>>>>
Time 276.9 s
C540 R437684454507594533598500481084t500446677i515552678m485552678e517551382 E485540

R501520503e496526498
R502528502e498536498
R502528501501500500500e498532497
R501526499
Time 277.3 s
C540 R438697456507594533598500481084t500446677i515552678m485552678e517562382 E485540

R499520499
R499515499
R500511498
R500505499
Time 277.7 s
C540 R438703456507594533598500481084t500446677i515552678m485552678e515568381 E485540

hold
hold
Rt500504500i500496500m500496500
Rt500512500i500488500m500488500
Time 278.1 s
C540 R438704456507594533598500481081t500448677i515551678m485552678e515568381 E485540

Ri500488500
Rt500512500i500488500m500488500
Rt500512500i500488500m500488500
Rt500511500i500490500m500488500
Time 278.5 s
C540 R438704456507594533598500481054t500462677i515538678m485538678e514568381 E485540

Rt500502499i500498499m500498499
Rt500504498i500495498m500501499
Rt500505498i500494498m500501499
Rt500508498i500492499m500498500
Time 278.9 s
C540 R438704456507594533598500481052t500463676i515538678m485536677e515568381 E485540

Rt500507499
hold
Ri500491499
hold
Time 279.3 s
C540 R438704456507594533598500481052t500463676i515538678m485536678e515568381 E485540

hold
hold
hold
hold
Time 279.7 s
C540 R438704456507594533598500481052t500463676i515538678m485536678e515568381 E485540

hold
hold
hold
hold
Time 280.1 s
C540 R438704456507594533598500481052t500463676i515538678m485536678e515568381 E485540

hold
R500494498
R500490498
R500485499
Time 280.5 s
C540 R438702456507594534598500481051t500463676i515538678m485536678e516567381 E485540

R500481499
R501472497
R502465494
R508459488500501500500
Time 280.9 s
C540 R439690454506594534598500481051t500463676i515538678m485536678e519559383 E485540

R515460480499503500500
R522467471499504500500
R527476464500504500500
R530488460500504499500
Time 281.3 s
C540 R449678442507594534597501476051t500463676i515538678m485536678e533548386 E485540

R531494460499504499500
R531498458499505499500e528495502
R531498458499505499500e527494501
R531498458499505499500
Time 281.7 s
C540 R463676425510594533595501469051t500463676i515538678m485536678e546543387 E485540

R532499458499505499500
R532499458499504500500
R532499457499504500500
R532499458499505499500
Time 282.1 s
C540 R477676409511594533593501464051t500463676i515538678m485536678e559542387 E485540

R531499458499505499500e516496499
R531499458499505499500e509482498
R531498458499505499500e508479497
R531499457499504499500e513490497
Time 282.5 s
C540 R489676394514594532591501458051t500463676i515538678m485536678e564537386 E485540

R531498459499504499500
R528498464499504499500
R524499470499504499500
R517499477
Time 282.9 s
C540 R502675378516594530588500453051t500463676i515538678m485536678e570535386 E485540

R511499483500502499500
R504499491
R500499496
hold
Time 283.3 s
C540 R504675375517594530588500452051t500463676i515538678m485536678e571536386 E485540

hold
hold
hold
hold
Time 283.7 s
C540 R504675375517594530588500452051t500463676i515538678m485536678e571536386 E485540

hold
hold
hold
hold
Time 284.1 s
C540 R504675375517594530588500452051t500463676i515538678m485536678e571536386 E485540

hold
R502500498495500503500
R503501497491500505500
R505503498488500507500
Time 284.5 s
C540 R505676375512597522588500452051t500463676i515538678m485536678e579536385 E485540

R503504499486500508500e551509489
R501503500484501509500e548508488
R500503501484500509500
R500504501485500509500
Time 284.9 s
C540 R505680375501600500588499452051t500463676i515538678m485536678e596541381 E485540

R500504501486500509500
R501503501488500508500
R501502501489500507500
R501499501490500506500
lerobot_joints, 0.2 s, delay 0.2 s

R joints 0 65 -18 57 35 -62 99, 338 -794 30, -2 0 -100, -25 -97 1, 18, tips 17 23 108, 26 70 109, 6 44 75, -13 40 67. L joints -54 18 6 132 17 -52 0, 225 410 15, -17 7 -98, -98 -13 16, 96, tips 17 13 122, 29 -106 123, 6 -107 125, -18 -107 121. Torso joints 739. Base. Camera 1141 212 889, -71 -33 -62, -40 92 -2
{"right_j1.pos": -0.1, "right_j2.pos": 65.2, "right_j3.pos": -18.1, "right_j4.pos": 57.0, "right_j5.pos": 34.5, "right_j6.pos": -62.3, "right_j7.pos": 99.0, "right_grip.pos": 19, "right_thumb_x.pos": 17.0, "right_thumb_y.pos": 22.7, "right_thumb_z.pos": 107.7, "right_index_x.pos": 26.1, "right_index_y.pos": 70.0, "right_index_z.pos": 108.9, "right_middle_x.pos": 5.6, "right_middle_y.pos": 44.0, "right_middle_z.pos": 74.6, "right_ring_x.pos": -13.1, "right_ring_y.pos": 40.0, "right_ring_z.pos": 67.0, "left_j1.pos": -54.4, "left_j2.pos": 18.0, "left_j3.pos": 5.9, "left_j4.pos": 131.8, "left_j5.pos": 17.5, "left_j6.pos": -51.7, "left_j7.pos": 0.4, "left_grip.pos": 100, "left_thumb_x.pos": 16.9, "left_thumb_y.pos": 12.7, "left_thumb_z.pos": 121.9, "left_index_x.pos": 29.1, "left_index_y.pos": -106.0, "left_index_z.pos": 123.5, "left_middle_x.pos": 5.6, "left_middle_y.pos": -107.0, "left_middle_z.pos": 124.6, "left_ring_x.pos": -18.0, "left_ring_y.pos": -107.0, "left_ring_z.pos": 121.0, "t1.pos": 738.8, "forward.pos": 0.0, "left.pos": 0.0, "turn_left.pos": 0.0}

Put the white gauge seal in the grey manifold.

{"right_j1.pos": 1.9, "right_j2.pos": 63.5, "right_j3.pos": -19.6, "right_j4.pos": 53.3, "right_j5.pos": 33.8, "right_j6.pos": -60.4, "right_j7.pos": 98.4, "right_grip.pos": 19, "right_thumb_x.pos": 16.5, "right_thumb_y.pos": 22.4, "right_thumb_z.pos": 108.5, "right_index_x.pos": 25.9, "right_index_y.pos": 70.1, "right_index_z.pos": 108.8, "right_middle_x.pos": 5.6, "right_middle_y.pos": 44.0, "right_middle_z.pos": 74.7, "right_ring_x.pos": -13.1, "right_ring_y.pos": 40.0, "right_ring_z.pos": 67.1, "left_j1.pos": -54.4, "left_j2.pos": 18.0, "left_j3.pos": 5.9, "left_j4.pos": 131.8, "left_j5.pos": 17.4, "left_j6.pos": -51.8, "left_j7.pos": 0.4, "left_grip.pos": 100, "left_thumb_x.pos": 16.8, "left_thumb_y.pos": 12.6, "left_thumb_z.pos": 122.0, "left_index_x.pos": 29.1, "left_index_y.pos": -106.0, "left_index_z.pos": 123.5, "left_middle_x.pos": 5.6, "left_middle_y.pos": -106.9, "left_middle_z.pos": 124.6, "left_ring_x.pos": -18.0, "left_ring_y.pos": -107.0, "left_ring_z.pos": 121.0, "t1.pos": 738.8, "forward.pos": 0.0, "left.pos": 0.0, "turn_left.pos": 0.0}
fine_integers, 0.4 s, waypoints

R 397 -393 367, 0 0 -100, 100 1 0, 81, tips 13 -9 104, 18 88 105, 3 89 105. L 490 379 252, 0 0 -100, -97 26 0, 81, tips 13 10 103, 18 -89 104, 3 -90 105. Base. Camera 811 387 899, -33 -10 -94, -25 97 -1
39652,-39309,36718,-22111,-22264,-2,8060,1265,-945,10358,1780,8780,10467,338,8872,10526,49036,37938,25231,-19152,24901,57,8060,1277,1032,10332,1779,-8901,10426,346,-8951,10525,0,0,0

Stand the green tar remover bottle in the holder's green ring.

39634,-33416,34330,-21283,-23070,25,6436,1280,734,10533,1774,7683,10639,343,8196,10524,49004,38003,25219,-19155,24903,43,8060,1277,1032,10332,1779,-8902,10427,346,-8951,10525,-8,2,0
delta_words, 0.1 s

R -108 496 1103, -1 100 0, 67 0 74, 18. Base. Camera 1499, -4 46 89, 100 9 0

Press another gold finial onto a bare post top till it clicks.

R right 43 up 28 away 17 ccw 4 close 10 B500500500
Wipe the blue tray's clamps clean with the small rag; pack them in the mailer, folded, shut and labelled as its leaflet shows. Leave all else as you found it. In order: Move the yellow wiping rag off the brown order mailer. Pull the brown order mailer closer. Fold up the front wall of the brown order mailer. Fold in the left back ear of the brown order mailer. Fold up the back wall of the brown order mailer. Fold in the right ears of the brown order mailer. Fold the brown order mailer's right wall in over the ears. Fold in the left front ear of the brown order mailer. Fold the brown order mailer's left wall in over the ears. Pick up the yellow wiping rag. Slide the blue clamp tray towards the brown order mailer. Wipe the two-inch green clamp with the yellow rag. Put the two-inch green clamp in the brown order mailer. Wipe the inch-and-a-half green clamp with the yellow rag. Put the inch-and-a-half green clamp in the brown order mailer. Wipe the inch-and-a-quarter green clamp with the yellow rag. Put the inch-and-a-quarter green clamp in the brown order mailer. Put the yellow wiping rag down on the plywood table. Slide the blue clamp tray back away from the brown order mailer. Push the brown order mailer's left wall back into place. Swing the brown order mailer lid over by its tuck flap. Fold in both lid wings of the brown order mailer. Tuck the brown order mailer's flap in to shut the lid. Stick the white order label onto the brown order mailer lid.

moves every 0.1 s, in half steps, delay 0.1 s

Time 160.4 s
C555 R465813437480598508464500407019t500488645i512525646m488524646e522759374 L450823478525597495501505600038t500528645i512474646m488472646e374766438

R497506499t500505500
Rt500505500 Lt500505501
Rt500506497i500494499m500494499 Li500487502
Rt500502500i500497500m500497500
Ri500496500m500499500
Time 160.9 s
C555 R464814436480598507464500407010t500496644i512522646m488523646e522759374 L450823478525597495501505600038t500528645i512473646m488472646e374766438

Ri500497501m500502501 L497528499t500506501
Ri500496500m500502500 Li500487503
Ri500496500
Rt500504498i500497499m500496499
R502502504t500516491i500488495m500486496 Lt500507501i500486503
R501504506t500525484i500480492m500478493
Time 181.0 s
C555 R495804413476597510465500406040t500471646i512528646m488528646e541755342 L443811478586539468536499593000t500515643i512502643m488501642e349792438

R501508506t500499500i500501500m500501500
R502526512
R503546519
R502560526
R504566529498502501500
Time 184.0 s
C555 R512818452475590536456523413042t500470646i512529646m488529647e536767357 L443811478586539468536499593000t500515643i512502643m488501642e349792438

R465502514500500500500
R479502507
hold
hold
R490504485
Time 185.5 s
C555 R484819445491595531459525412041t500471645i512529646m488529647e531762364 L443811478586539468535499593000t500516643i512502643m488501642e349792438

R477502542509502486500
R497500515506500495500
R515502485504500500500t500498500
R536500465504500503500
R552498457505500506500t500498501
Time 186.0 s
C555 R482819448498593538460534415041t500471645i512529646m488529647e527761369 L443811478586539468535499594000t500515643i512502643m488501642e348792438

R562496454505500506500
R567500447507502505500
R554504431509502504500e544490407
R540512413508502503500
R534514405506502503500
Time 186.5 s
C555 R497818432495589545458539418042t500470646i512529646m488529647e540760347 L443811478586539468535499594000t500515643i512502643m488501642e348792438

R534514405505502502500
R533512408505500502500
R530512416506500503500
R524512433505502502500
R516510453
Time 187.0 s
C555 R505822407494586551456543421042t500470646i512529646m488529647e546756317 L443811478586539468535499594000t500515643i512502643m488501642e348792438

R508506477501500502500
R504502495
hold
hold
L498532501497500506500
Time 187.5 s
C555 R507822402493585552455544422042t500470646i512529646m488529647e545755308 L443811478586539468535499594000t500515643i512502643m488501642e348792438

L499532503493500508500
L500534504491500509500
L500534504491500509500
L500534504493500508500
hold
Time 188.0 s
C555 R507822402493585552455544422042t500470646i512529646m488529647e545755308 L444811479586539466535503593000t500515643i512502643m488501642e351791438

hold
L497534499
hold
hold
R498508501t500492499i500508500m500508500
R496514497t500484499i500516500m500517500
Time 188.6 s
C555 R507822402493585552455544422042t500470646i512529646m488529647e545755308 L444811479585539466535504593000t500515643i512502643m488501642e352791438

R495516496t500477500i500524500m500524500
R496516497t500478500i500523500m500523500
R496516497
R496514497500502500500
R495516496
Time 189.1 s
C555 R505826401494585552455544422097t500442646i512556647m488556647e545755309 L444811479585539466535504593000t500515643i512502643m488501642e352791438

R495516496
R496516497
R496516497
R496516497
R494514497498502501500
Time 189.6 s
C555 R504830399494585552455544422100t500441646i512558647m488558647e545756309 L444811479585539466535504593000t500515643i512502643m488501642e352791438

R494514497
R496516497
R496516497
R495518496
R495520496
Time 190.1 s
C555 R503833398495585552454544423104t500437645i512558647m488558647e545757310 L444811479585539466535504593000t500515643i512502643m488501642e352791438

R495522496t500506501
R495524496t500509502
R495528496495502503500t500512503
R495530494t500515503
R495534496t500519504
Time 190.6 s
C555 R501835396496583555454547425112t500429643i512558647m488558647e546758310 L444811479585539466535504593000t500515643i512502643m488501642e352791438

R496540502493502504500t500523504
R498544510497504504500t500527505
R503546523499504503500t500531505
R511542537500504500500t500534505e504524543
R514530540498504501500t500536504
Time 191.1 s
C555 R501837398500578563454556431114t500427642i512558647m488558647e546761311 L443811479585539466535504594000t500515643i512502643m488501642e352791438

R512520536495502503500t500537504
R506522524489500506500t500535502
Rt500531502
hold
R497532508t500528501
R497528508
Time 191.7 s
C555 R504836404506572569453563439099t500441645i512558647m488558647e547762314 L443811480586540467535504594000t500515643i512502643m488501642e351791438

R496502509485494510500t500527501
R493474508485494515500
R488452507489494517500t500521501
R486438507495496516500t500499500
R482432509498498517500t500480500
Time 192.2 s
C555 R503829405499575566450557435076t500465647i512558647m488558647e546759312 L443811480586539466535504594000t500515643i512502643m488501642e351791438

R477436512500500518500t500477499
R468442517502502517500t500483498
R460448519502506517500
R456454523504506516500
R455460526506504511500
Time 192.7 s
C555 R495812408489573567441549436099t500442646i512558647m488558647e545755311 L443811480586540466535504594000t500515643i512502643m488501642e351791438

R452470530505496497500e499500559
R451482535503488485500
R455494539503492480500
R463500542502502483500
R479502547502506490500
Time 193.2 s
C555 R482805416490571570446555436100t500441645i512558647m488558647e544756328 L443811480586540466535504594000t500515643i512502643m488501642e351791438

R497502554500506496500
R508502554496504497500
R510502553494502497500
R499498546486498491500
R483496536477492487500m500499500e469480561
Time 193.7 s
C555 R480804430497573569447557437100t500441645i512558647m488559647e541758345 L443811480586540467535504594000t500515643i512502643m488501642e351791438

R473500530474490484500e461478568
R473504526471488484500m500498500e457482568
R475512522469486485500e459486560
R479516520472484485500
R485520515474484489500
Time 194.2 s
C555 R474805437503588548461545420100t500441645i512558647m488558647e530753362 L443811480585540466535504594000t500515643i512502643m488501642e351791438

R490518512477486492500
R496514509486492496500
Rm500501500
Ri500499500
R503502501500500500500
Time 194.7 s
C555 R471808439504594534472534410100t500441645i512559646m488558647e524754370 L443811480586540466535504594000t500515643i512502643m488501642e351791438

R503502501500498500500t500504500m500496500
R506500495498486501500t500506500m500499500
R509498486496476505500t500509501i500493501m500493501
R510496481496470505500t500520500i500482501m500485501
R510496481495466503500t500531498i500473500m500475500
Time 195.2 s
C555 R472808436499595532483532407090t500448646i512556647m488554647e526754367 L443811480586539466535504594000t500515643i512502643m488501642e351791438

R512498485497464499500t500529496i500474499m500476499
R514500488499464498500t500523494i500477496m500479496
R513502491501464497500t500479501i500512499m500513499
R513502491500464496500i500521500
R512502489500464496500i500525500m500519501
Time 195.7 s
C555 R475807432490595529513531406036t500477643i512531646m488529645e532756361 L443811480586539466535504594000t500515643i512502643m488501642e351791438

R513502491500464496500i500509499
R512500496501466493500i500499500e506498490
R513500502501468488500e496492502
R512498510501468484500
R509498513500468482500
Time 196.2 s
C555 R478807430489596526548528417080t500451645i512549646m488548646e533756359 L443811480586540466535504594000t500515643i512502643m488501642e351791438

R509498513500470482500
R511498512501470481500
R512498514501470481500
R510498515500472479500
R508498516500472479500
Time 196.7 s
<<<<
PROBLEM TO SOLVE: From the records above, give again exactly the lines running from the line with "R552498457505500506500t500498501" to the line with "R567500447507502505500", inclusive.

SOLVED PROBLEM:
R552498457505500506500t500498501
Time 186.0 s
C555 R482819448498593538460534415041t500471645i512529646m488529647e527761369 L443811478586539468535499594000t500515643i512502643m488501642e348792438

R562496454505500506500
R567500447507502505500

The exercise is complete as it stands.